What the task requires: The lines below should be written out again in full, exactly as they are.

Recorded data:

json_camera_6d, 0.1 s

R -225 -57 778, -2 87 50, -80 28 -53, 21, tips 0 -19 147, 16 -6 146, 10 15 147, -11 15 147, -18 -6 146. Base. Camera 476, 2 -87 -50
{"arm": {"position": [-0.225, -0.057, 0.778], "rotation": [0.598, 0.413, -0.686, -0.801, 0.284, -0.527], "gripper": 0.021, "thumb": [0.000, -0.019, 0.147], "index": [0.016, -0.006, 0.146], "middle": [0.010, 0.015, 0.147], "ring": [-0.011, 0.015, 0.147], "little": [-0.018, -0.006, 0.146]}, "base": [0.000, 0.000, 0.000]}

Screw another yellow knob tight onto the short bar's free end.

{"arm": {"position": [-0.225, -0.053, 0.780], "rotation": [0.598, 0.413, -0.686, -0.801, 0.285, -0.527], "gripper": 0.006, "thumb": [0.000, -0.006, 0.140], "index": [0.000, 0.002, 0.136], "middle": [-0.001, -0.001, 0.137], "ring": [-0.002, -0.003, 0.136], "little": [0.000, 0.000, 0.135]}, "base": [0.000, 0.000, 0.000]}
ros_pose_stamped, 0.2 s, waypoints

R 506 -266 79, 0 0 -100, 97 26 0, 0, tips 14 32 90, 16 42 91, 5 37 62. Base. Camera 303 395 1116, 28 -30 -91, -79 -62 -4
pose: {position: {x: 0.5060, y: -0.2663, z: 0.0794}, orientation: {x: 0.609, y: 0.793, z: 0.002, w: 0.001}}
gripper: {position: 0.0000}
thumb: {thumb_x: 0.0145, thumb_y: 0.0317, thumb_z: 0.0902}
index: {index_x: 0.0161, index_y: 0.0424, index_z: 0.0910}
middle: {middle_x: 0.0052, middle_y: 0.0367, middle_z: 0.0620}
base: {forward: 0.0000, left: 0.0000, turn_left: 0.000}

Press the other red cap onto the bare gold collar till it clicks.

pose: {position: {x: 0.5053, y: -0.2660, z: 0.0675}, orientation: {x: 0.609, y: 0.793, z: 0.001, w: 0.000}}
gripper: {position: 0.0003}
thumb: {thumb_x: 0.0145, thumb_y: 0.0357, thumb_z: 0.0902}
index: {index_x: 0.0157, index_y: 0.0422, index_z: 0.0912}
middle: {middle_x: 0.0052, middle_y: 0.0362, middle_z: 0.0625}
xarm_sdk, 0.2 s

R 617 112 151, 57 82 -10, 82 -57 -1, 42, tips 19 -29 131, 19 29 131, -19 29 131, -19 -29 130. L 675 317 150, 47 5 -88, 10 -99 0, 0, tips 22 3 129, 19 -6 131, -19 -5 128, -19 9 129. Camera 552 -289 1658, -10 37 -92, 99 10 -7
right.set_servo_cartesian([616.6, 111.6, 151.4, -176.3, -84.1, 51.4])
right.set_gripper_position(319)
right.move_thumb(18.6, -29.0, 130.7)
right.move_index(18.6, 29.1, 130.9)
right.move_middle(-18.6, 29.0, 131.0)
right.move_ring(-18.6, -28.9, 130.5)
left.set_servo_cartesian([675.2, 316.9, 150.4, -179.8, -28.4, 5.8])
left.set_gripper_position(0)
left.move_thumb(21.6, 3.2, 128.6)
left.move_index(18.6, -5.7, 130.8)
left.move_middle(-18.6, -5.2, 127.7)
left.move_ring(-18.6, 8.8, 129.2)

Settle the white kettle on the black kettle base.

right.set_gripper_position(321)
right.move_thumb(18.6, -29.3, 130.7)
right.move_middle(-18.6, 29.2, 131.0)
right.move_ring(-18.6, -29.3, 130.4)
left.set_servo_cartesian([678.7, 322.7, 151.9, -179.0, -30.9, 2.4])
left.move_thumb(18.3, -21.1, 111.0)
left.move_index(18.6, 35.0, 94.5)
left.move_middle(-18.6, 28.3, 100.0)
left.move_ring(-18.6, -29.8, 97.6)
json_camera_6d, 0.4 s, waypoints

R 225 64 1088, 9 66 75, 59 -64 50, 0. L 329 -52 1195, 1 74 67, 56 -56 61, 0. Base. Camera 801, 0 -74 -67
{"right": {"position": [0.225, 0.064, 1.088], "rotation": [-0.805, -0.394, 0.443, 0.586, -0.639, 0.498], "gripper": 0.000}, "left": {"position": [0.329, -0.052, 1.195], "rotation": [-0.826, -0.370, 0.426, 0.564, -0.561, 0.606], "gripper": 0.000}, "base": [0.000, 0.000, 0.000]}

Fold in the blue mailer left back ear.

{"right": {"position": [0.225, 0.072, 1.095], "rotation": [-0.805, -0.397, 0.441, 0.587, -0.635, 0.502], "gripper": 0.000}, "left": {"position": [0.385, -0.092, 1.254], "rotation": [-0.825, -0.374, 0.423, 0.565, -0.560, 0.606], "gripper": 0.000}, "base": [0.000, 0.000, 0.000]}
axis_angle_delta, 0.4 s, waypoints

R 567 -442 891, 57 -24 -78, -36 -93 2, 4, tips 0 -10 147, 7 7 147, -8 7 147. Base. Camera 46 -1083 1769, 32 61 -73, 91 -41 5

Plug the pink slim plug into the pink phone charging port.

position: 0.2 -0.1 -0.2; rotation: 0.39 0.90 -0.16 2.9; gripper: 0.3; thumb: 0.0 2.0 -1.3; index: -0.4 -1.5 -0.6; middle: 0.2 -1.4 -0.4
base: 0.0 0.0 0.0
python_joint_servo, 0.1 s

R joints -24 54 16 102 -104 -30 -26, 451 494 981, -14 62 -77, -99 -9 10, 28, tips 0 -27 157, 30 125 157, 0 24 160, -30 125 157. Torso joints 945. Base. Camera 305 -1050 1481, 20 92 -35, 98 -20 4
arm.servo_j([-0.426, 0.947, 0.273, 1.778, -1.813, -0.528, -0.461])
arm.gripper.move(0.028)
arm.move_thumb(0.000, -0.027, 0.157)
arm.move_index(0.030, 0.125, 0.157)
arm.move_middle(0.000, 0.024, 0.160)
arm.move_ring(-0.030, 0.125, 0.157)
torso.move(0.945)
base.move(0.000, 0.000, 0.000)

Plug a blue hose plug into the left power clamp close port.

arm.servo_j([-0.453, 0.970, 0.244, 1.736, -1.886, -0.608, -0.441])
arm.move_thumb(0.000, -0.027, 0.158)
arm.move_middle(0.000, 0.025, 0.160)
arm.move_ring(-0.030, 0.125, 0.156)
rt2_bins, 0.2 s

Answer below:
json_camera_6d, 0.1 s

R -225 -57 778, -2 87 50, -80 28 -53, 21, tips 0 -19 147, 16 -6 146, 10 15 147, -11 15 147, -18 -6 146. Base. Camera 476, 2 -87 -50
{"arm": {"position": [-0.225, -0.057, 0.778], "rotation": [0.598, 0.413, -0.686, -0.801, 0.284, -0.527], "gripper": 0.021, "thumb": [0.000, -0.019, 0.147], "index": [0.016, -0.006, 0.146], "middle": [0.010, 0.015, 0.147], "ring": [-0.011, 0.015, 0.147], "little": [-0.018, -0.006, 0.146]}, "base": [0.000, 0.000, 0.000]}

Screw another yellow knob tight onto the short bar's free end.

{"arm": {"position": [-0.225, -0.053, 0.780], "rotation": [0.598, 0.413, -0.686, -0.801, 0.285, -0.527], "gripper": 0.006, "thumb": [0.000, -0.006, 0.140], "index": [0.000, 0.002, 0.136], "middle": [-0.001, -0.001, 0.137], "ring": [-0.002, -0.003, 0.136], "little": [0.000, 0.000, 0.135]}, "base": [0.000, 0.000, 0.000]}
ros_pose_stamped, 0.2 s, waypoints

R 506 -266 79, 0 0 -100, 97 26 0, 0, tips 14 32 90, 16 42 91, 5 37 62. Base. Camera 303 395 1116, 28 -30 -91, -79 -62 -4
pose: {position: {x: 0.5060, y: -0.2663, z: 0.0794}, orientation: {x: 0.609, y: 0.793, z: 0.002, w: 0.001}}
gripper: {position: 0.0000}
thumb: {thumb_x: 0.0145, thumb_y: 0.0317, thumb_z: 0.0902}
index: {index_x: 0.0161, index_y: 0.0424, index_z: 0.0910}
middle: {middle_x: 0.0052, middle_y: 0.0367, middle_z: 0.0620}
base: {forward: 0.0000, left: 0.0000, turn_left: 0.000}

Press the other red cap onto the bare gold collar till it clicks.

pose: {position: {x: 0.5053, y: -0.2660, z: 0.0675}, orientation: {x: 0.609, y: 0.793, z: 0.001, w: 0.000}}
gripper: {position: 0.0003}
thumb: {thumb_x: 0.0145, thumb_y: 0.0357, thumb_z: 0.0902}
index: {index_x: 0.0157, index_y: 0.0422, index_z: 0.0912}
middle: {middle_x: 0.0052, middle_y: 0.0362, middle_z: 0.0625}
xarm_sdk, 0.2 s

R 617 112 151, 57 82 -10, 82 -57 -1, 42, tips 19 -29 131, 19 29 131, -19 29 131, -19 -29 130. L 675 317 150, 47 5 -88, 10 -99 0, 0, tips 22 3 129, 19 -6 131, -19 -5 128, -19 9 129. Camera 552 -289 1658, -10 37 -92, 99 10 -7
right.set_servo_cartesian([616.6, 111.6, 151.4, -176.3, -84.1, 51.4])
right.set_gripper_position(319)
right.move_thumb(18.6, -29.0, 130.7)
right.move_index(18.6, 29.1, 130.9)
right.move_middle(-18.6, 29.0, 131.0)
right.move_ring(-18.6, -28.9, 130.5)
left.set_servo_cartesian([675.2, 316.9, 150.4, -179.8, -28.4, 5.8])
left.set_gripper_position(0)
left.move_thumb(21.6, 3.2, 128.6)
left.move_index(18.6, -5.7, 130.8)
left.move_middle(-18.6, -5.2, 127.7)
left.move_ring(-18.6, 8.8, 129.2)

Settle the white kettle on the black kettle base.

right.set_gripper_position(321)
right.move_thumb(18.6, -29.3, 130.7)
right.move_middle(-18.6, 29.2, 131.0)
right.move_ring(-18.6, -29.3, 130.4)
left.set_servo_cartesian([678.7, 322.7, 151.9, -179.0, -30.9, 2.4])
left.move_thumb(18.3, -21.1, 111.0)
left.move_index(18.6, 35.0, 94.5)
left.move_middle(-18.6, 28.3, 100.0)
left.move_ring(-18.6, -29.8, 97.6)
json_camera_6d, 0.4 s, waypoints

R 225 64 1088, 9 66 75, 59 -64 50, 0. L 329 -52 1195, 1 74 67, 56 -56 61, 0. Base. Camera 801, 0 -74 -67
{"right": {"position": [0.225, 0.064, 1.088], "rotation": [-0.805, -0.394, 0.443, 0.586, -0.639, 0.498], "gripper": 0.000}, "left": {"position": [0.329, -0.052, 1.195], "rotation": [-0.826, -0.370, 0.426, 0.564, -0.561, 0.606], "gripper": 0.000}, "base": [0.000, 0.000, 0.000]}

Fold in the blue mailer left back ear.

{"right": {"position": [0.225, 0.072, 1.095], "rotation": [-0.805, -0.397, 0.441, 0.587, -0.635, 0.502], "gripper": 0.000}, "left": {"position": [0.385, -0.092, 1.254], "rotation": [-0.825, -0.374, 0.423, 0.565, -0.560, 0.606], "gripper": 0.000}, "base": [0.000, 0.000, 0.000]}
axis_angle_delta, 0.4 s, waypoints

R 567 -442 891, 57 -24 -78, -36 -93 2, 4, tips 0 -10 147, 7 7 147, -8 7 147. Base. Camera 46 -1083 1769, 32 61 -73, 91 -41 5

Plug the pink slim plug into the pink phone charging port.

position: 0.2 -0.1 -0.2; rotation: 0.39 0.90 -0.16 2.9; gripper: 0.3; thumb: 0.0 2.0 -1.3; index: -0.4 -1.5 -0.6; middle: 0.2 -1.4 -0.4
base: 0.0 0.0 0.0
python_joint_servo, 0.1 s

R joints -24 54 16 102 -104 -30 -26, 451 494 981, -14 62 -77, -99 -9 10, 28, tips 0 -27 157, 30 125 157, 0 24 160, -30 125 157. Torso joints 945. Base. Camera 305 -1050 1481, 20 92 -35, 98 -20 4
arm.servo_j([-0.426, 0.947, 0.273, 1.778, -1.813, -0.528, -0.461])
arm.gripper.move(0.028)
arm.move_thumb(0.000, -0.027, 0.157)
arm.move_index(0.030, 0.125, 0.157)
arm.move_middle(0.000, 0.024, 0.160)
arm.move_ring(-0.030, 0.125, 0.157)
torso.move(0.945)
base.move(0.000, 0.000, 0.000)

Plug a blue hose plug into the left power clamp close port.

arm.servo_j([-0.453, 0.970, 0.244, 1.736, -1.886, -0.608, -0.441])
arm.move_thumb(0.000, -0.027, 0.158)
arm.move_middle(0.000, 0.025, 0.160)
arm.move_ring(-0.030, 0.125, 0.156)
rt2_bins, 0.2 s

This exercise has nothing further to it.